Never promise anything after 3 red bulls!

So at some point, midst caffeine high I promised to update this every day. This is a promise I intend on keeping. Keep your eyes pealed, if I don't write a day there should be some kind of punishment extra writing or something... any ideas?

Monday, August 17, 2009

Multi-part story - Untitled

Amy Tidwell sat in the airport terminal waiting for her flight to arrive. She was dressed modestly. There would have been nothing particularly noticeable about her had it not been for her hair, or her lack-there-of. She peered over her magazine as the people filled in the seats, she was reading a gossip magazine, just something to pass the time while she waited for the flight to Denver. She marveled at the trivial things some people found fascinating. Celebrities shop, why should the general public care? She scowled, folding up the magazine right when her row was called. She gathered her things and joined the queue.

She quickly turned to look back as a man cleared his throat. "Ma'am? do you need any help with your bags?" She answered quickly and curtly, "I'm perfectly capable actually. But thanks anyway." Her temper was short today but she still felt a bit bad when she saw the man's face. He looked a bit embarrassed, she hadn't bothered to keep her voice down and half the terminal had taken notice. She turned back around to see that he was looking to the floor shuffling his feet.
She grabbed her luggage and feebly shuffled to the front of the line, which had moved a considerable distance while she had been shouting. After the woman at the machine scanned her ticket she made her way through the plane to her seat. 17D, the window seat, 'wonderful' she thought looking at the tiny seat. She placed her bags in the overhead compartment and sat down. Just as she buckled the seat belt she watched the man she shouted at walking towards her, he made eye contact, but quickly looked away.
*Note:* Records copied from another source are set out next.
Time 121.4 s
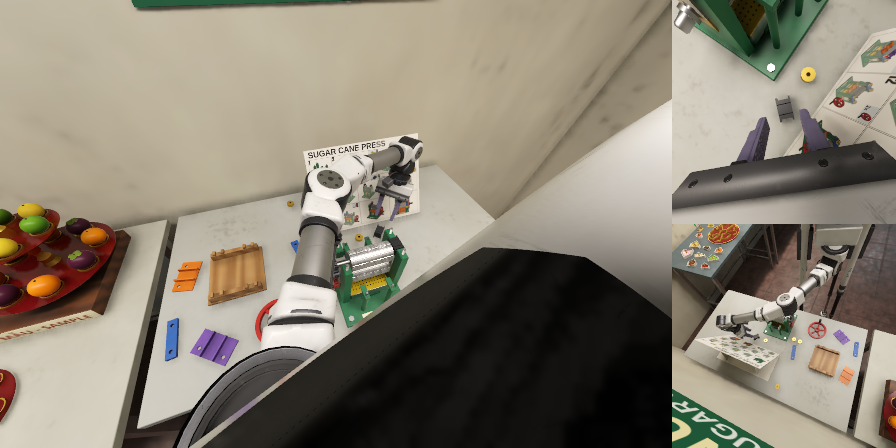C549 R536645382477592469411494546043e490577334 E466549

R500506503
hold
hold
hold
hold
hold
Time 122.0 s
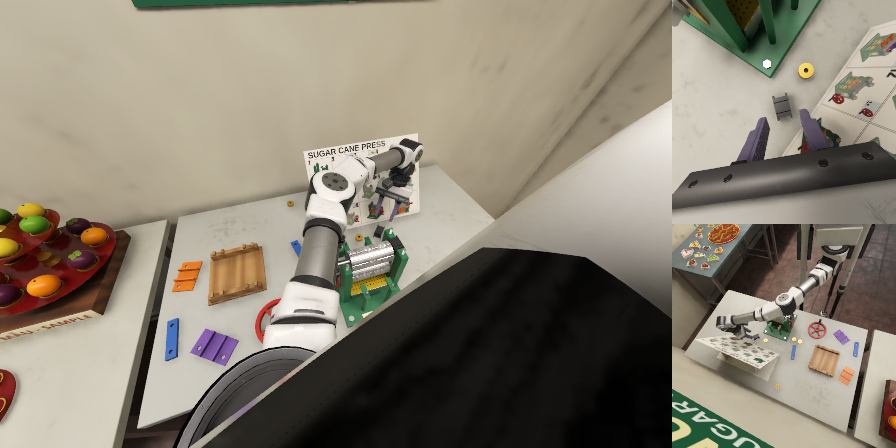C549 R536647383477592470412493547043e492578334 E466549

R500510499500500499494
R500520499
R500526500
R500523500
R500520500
It wasn't until he stopped right in front her that she even entertained the idea he might be her seat mate. He looked extremely uncomfortable as he awkwardly tried to fit his bag into the overhead compartment. He eventually had to put it in the compartment adjacent to the assigned one. He sat down gingerly.

'This is going to be a long flight...'(to be continued)

Tuesday, August 11, 2009

Two stories


They had nothing to say to each other. After 16 years and countless memories Joan and Mark could only stand on the small patch of grass that separated their houses awkwardly shuffling their feet. The two looked oddly out of place in the suburbia that surrounded them, at least Joan did. She wore all black, with complimenting eye make-up. Mark looked at home here in his Hollister T-shirt and khaki shorts. This was their goodbye. Mark would be leaving their quiet suburbia for California and Joan was destined for art school in New York. They had always been very different, but had somehow managed to stay friends despite their massive social divide that began in middle school, and became all the more apparent in high school. But now they were destined for opposite ends of the country, they weren’t sure their friendship could survive, neither would voice their concern, but they both knew it. They hugged and went their separate ways, they knew it was goodbye.
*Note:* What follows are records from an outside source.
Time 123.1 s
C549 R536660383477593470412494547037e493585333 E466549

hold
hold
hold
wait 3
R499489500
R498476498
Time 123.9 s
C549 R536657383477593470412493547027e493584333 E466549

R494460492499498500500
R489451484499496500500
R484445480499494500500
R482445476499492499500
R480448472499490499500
The hallway was silent, but Rachel’s heart wasn’t. It pounded in her chest as she made her way to front door. Every step she took she planned carefully. She had snuck out enough times to know which steps creaked where and she knew just how to open the door to get it to make barely a squeak, it wasn’t the steps or the door she worried about, it was her damn heart. The heart that compelled her to sneak out, she feared would be the thing that would betray her. She could hear it beating in her chest, it sounded louder than a freight train as she carefully opened the door. She made her way outside and looked up at the stars knowing he was probably looking at them too, waiting for her. She started down her rural road, not looking back, she would never look back.